Betty Rowland–1939 Burlesque Bust

Betty Rowland–Burlesque Queen

In November 1939, police took into custody several performers and comics at the Follies Theater at 337 S. Main Street. Among them was Betty Rowland, the “Red-headed Ball of Fire” and charged them with exhibiting an indecent show. The defense spent a day in jury selection trying to assemble a “shock proof” panel who could withstand seeing the forty-four photos secretly shot by police photographer George T. George, and handle hearing the “hair curling” transcripts from the show read by undercover Policewoman Cheryl Goodwin. Would the jury of nine women and three men be up to the task?

The halls surrounding the courtroom became a popular hangout for citizens hoping to catch a rare glimpse of a burlesque queen in daylight. The ladies arrived demurely dressed, sans makeup, disappointing the gawkers.

The highlight of the trial came when Officer Jerry J. Uhlick, a husky 200-pounder, stood up at the request of the City Attorney and demonstrated the bumps and grinds he’d witnessed from his seat in the audience.

As the courtroom convulsed in laughter, Uhlick quipped, “Miss Jo Anne Dare performed the dance on the theater stage better than I can!” Although he admitted that he “took a fling at the stage in my younger days.” We assume the fling wasn’t as a dancer.

The defense showed photos of jitterbug dancers and said that moves every bit as suggestive as the bumps and grinds seen on the Follies stage were being performed by young people nightly all over town. They also showed photographs from popular movie magazines showing scantily clad movie stars.

FILM FUN MAGAZINE, 1937

Despite the vigorous defense, Judge Arthur S. Guerin convicted all the defendants. The judge ordered each of them to pay $250 fines as a condition of their two-year probation. During their probation period, they must not engage in immoral shows. The owner, Tom Dalton, paid $3,000.00 in fines.

Betty was a force to be reckoned with during the heyday of burlesque. She had a stage presence that belied her diminutive stature, and she was the highest paid dancer in her field.

Betty Rowland

Betty was only in her teens when she began dancing professionally at Minsky’s in New York. Burlesque houses thrived in NYC during the early 1930s, but by 1935 citizens’ groups were trying to close them, and Mayor LaGuardia had deemed burlesque a “corrupting moral influence”. The city’s licensing commission tried to pull Minsky’s license, but the State Court of Appeals refused to do so without a criminal conviction. In 1937, the mayor and the citizen’s groups finally got the break they’d been waiting for when they discovered a stripper at Minsky’s working without her G-string. That was enough for criminal charges to be filed, and they revoked Abe Minsky’s license.

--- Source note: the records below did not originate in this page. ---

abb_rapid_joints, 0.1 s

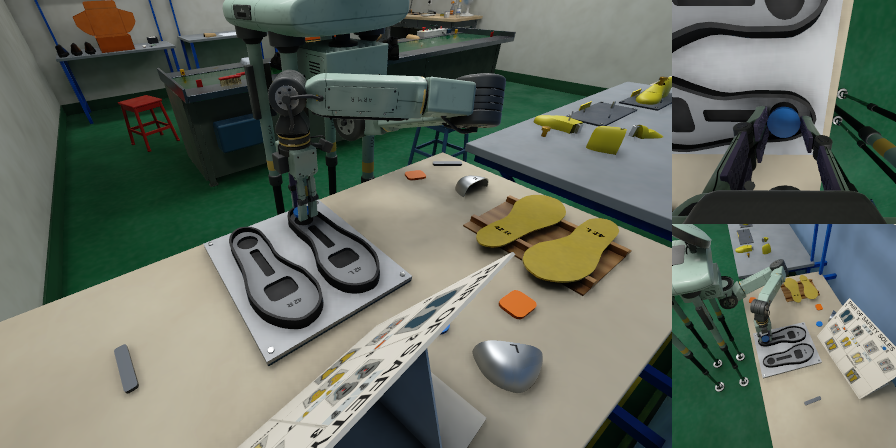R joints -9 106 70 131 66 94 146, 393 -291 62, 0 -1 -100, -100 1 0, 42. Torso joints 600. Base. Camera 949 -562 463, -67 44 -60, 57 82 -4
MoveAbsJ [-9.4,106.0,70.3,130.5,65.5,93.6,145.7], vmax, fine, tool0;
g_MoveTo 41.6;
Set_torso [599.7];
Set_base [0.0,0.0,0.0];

New licensing regulations would allow the burlesque houses to remain in business, if they didn’t employ strippers! 

Burlesque gigs in New York dried up. In May 1938, Betty and her troupe opened in Los Angeles at the Follies Theater. It was supposed to be a limited engagement, but Los Angeles audiences loved Betty. She continued to perform at the Follies for most of her long and successful career.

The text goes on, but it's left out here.